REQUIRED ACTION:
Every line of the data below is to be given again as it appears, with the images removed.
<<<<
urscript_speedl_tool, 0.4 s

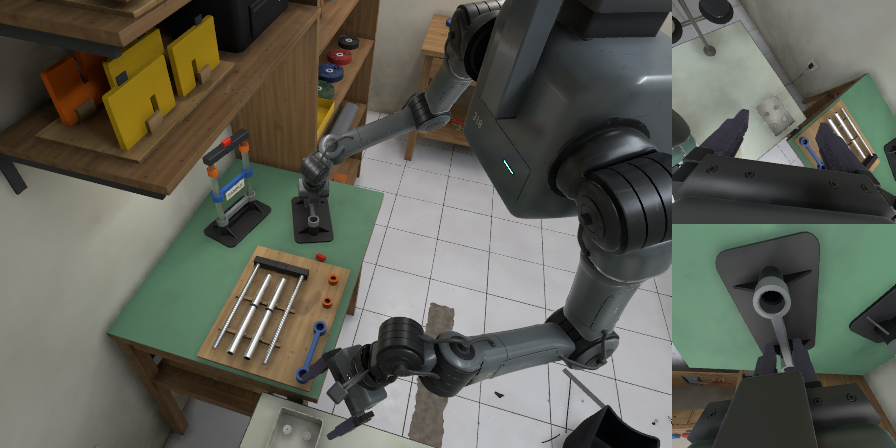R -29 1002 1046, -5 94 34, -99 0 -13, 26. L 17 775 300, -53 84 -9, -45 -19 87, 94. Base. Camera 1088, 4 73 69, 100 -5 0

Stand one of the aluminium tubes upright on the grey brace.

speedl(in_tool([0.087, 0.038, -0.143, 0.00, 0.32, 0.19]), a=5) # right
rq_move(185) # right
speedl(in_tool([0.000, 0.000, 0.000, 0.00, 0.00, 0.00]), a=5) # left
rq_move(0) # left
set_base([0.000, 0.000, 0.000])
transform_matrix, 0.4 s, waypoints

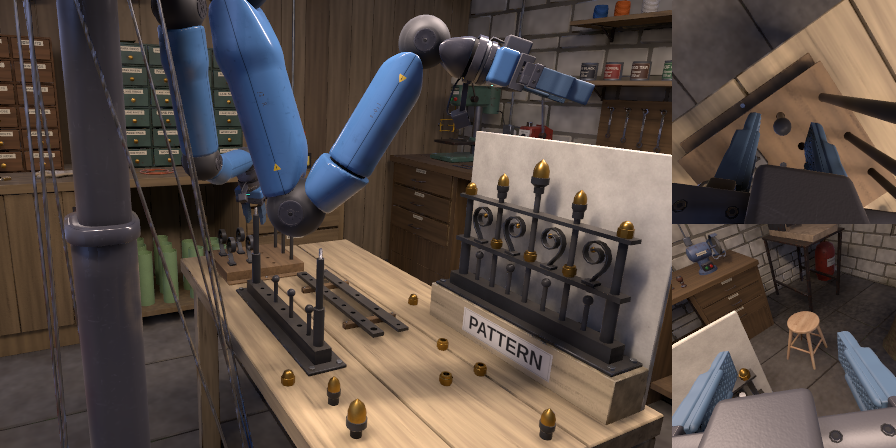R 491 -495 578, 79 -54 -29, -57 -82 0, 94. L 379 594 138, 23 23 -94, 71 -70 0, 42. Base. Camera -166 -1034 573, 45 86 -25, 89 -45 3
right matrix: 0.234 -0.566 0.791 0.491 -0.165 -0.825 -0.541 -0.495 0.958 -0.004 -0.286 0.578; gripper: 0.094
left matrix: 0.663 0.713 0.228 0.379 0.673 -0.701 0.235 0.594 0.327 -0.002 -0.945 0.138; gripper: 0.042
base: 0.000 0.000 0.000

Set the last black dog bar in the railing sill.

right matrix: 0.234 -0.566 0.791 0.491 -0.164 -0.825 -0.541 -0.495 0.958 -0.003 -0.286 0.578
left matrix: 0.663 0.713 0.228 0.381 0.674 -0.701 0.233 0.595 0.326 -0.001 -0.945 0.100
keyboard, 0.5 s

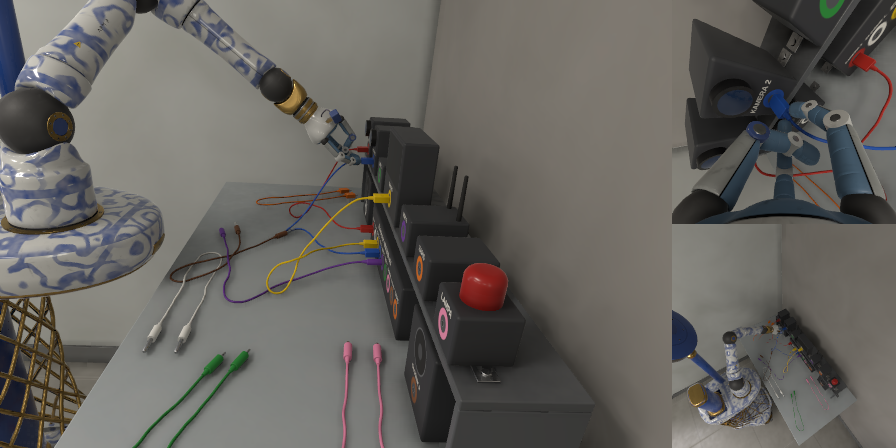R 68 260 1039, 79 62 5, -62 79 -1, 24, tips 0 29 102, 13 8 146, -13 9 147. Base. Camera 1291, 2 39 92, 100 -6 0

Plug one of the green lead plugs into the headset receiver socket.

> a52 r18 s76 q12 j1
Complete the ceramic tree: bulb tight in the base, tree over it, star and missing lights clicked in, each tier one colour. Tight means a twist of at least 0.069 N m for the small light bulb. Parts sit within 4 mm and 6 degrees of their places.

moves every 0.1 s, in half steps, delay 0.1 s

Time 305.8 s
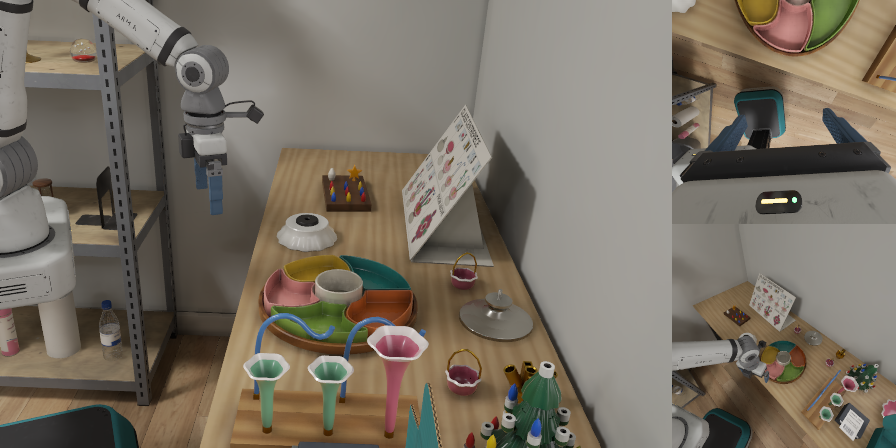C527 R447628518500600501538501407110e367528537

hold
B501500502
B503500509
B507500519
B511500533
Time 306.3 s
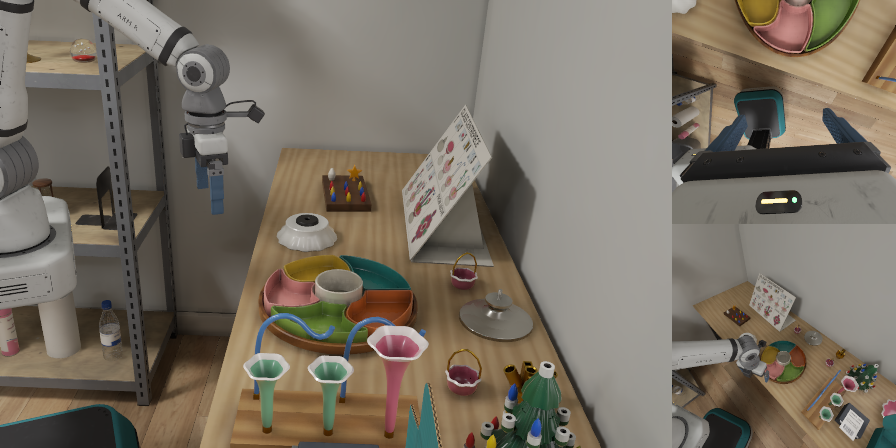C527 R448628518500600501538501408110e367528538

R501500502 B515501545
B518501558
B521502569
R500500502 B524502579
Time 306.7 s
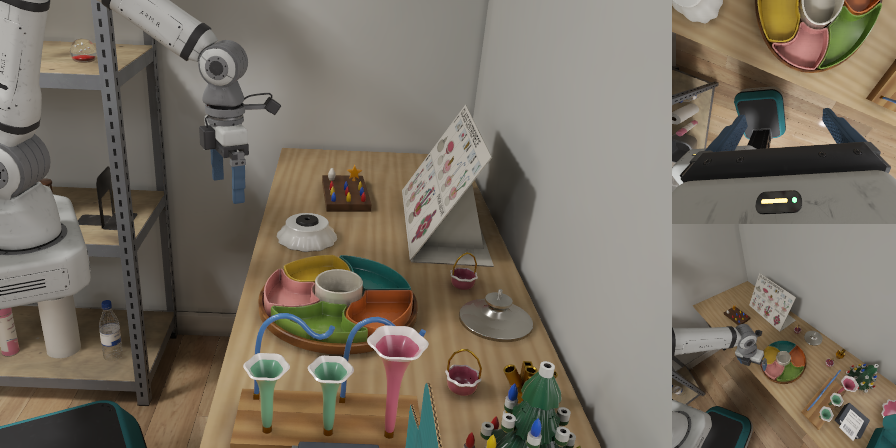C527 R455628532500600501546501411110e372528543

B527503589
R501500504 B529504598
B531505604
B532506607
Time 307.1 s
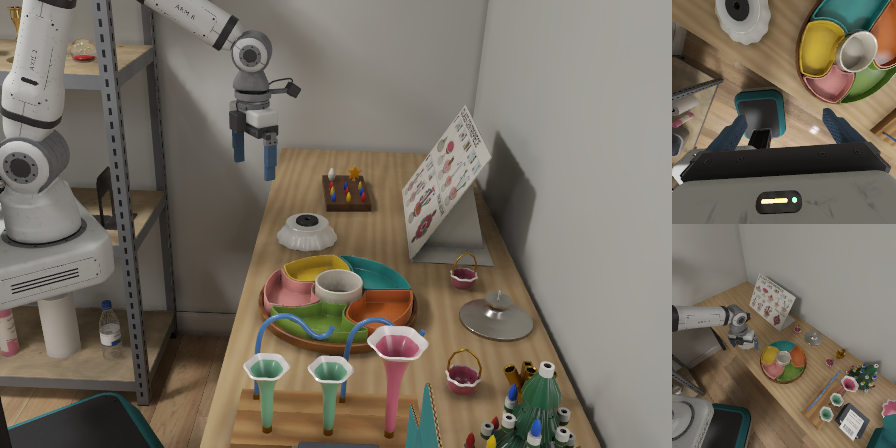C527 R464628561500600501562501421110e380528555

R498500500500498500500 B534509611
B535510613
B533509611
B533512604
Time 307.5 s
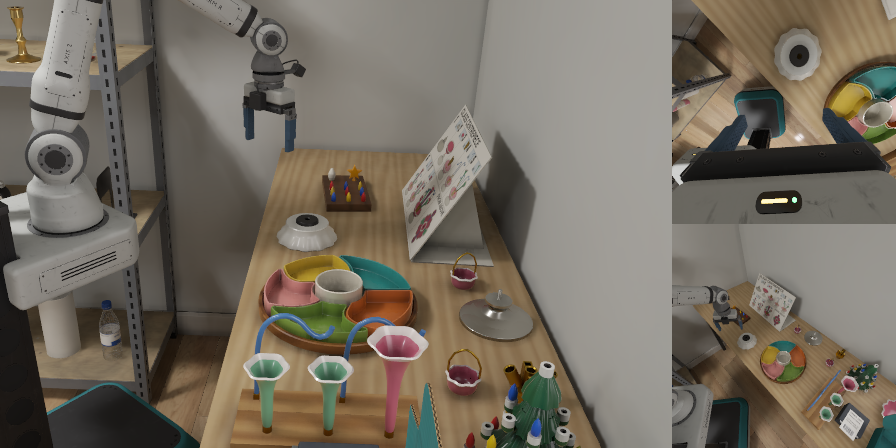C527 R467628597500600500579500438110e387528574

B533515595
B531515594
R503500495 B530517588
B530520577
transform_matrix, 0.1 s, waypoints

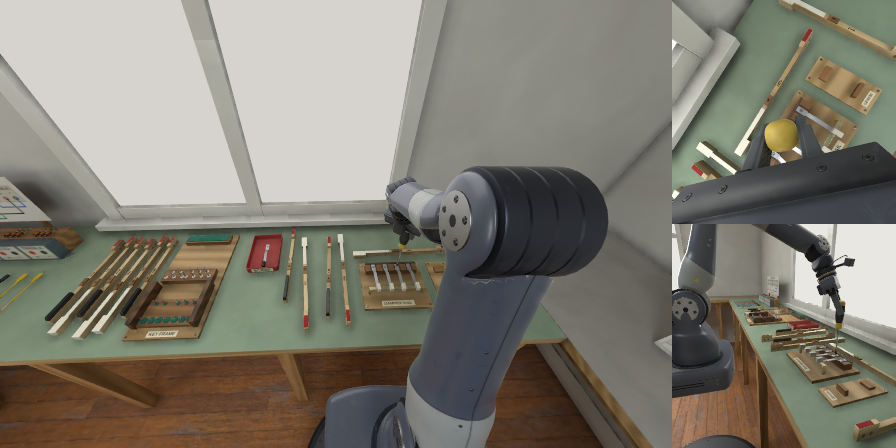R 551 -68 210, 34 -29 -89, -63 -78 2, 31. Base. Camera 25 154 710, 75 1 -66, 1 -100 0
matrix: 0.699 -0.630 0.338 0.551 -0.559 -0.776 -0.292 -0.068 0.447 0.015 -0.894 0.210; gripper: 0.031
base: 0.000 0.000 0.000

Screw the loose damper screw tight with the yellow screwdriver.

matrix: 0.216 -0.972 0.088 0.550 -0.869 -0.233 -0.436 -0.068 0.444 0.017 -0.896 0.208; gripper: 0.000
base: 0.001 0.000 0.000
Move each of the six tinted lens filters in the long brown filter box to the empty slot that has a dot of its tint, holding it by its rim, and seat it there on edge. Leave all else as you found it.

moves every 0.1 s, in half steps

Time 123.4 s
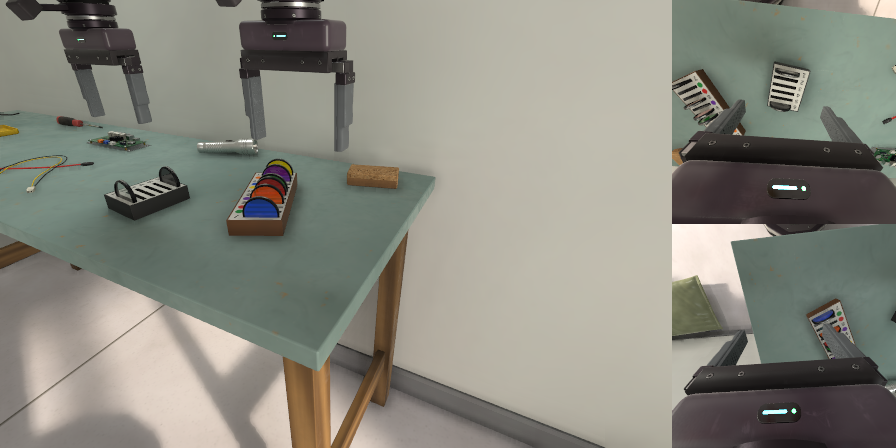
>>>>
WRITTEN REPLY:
urscript_speedl_tool, 0.4 s

R -29 1002 1046, -5 94 34, -99 0 -13, 26. L 17 775 300, -53 84 -9, -45 -19 87, 94. Base. Camera 1088, 4 73 69, 100 -5 0

Stand one of the aluminium tubes upright on the grey brace.

speedl(in_tool([0.087, 0.038, -0.143, 0.00, 0.32, 0.19]), a=5) # right
rq_move(185) # right
speedl(in_tool([0.000, 0.000, 0.000, 0.00, 0.00, 0.00]), a=5) # left
rq_move(0) # left
set_base([0.000, 0.000, 0.000])
transform_matrix, 0.4 s, waypoints

R 491 -495 578, 79 -54 -29, -57 -82 0, 94. L 379 594 138, 23 23 -94, 71 -70 0, 42. Base. Camera -166 -1034 573, 45 86 -25, 89 -45 3
right matrix: 0.234 -0.566 0.791 0.491 -0.165 -0.825 -0.541 -0.495 0.958 -0.004 -0.286 0.578; gripper: 0.094
left matrix: 0.663 0.713 0.228 0.379 0.673 -0.701 0.235 0.594 0.327 -0.002 -0.945 0.138; gripper: 0.042
base: 0.000 0.000 0.000

Set the last black dog bar in the railing sill.

right matrix: 0.234 -0.566 0.791 0.491 -0.164 -0.825 -0.541 -0.495 0.958 -0.003 -0.286 0.578
left matrix: 0.663 0.713 0.228 0.381 0.674 -0.701 0.233 0.595 0.326 -0.001 -0.945 0.100
keyboard, 0.5 s

R 68 260 1039, 79 62 5, -62 79 -1, 24, tips 0 29 102, 13 8 146, -13 9 147. Base. Camera 1291, 2 39 92, 100 -6 0

Plug one of the green lead plugs into the headset receiver socket.

> a52 r18 s76 q12 j1
Complete the ceramic tree: bulb tight in the base, tree over it, star and missing lights clicked in, each tier one colour. Tight means a twist of at least 0.069 N m for the small light bulb. Parts sit within 4 mm and 6 degrees of their places.

moves every 0.1 s, in half steps, delay 0.1 s

Time 305.8 s
C527 R447628518500600501538501407110e367528537

hold
B501500502
B503500509
B507500519
B511500533
Time 306.3 s
C527 R448628518500600501538501408110e367528538

R501500502 B515501545
B518501558
B521502569
R500500502 B524502579
Time 306.7 s
C527 R455628532500600501546501411110e372528543

B527503589
R501500504 B529504598
B531505604
B532506607
Time 307.1 s
C527 R464628561500600501562501421110e380528555

R498500500500498500500 B534509611
B535510613
B533509611
B533512604
Time 307.5 s
C527 R467628597500600500579500438110e387528574

B533515595
B531515594
R503500495 B530517588
B530520577
transform_matrix, 0.1 s, waypoints

R 551 -68 210, 34 -29 -89, -63 -78 2, 31. Base. Camera 25 154 710, 75 1 -66, 1 -100 0
matrix: 0.699 -0.630 0.338 0.551 -0.559 -0.776 -0.292 -0.068 0.447 0.015 -0.894 0.210; gripper: 0.031
base: 0.000 0.000 0.000

Screw the loose damper screw tight with the yellow screwdriver.

matrix: 0.216 -0.972 0.088 0.550 -0.869 -0.233 -0.436 -0.068 0.444 0.017 -0.896 0.208; gripper: 0.000
base: 0.001 0.000 0.000
Move each of the six tinted lens filters in the long brown filter box to the empty slot that has a dot of its tint, holding it by its rim, and seat it there on edge. Leave all else as you found it.

moves every 0.1 s, in half steps

Time 123.4 s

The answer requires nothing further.